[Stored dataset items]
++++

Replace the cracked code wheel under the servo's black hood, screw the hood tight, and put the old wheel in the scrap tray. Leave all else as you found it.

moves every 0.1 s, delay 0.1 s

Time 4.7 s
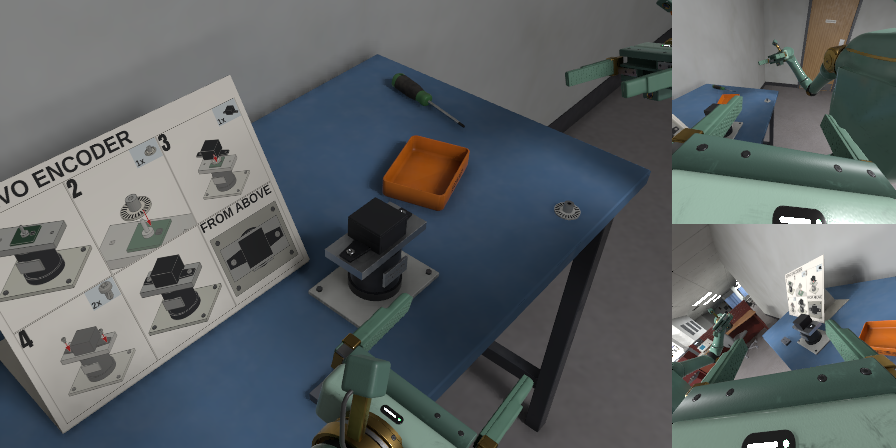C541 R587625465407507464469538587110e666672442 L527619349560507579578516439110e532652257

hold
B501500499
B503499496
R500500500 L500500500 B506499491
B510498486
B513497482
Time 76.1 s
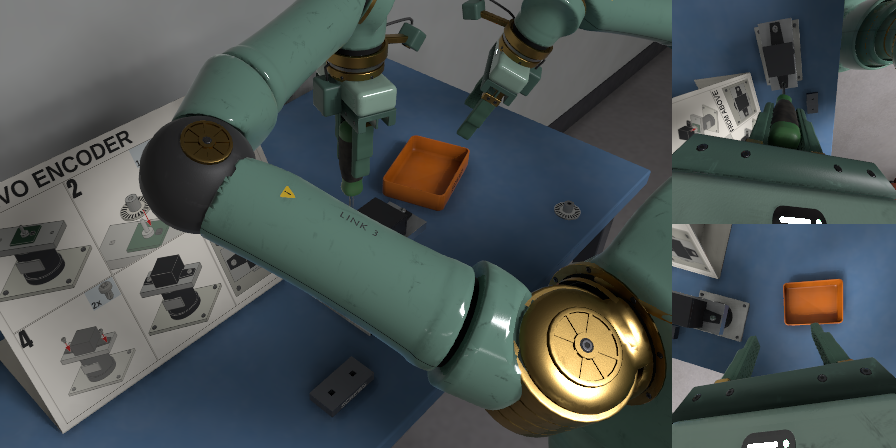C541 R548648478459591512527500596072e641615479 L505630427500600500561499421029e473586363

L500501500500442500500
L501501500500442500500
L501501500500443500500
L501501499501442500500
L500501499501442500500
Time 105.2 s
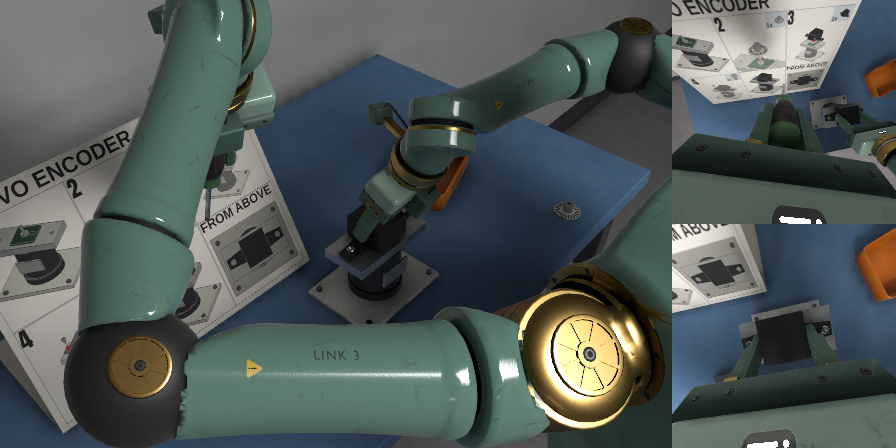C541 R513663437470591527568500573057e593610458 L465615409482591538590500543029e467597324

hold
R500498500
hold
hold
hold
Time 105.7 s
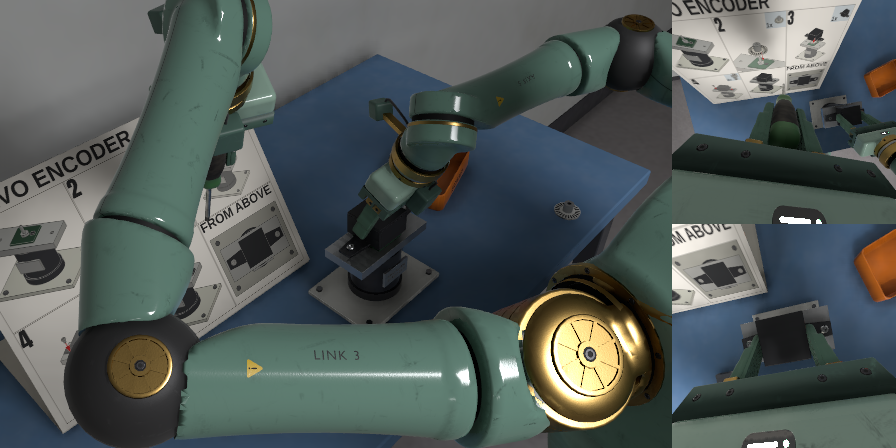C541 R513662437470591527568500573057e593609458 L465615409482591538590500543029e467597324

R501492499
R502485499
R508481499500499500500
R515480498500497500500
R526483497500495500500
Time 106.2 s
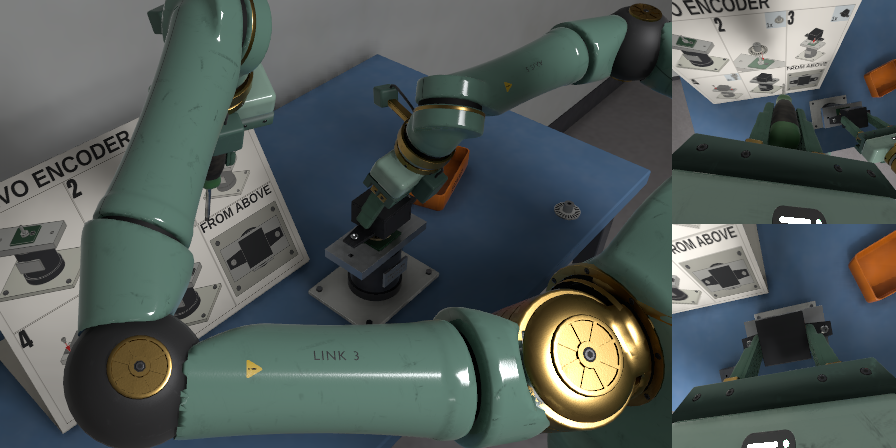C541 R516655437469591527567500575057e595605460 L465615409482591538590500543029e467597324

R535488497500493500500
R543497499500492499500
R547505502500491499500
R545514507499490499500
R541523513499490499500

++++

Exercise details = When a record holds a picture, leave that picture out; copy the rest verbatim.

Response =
Replace the cracked code wheel under the servo's black hood, screw the hood tight, and put the old wheel in the scrap tray. Leave all else as you found it.

moves every 0.1 s, delay 0.1 s

Time 4.7 s
C541 R587625465407507464469538587110e666672442 L527619349560507579578516439110e532652257

hold
B501500499
B503499496
R500500500 L500500500 B506499491
B510498486
B513497482
Time 76.1 s
C541 R548648478459591512527500596072e641615479 L505630427500600500561499421029e473586363

L500501500500442500500
L501501500500442500500
L501501500500443500500
L501501499501442500500
L500501499501442500500
Time 105.2 s
C541 R513663437470591527568500573057e593610458 L465615409482591538590500543029e467597324

hold
R500498500
hold
hold
hold
Time 105.7 s
C541 R513662437470591527568500573057e593609458 L465615409482591538590500543029e467597324

R501492499
R502485499
R508481499500499500500
R515480498500497500500
R526483497500495500500
Time 106.2 s
C541 R516655437469591527567500575057e595605460 L465615409482591538590500543029e467597324

R535488497500493500500
R543497499500492499500
R547505502500491499500
R545514507499490499500
R541523513499490499500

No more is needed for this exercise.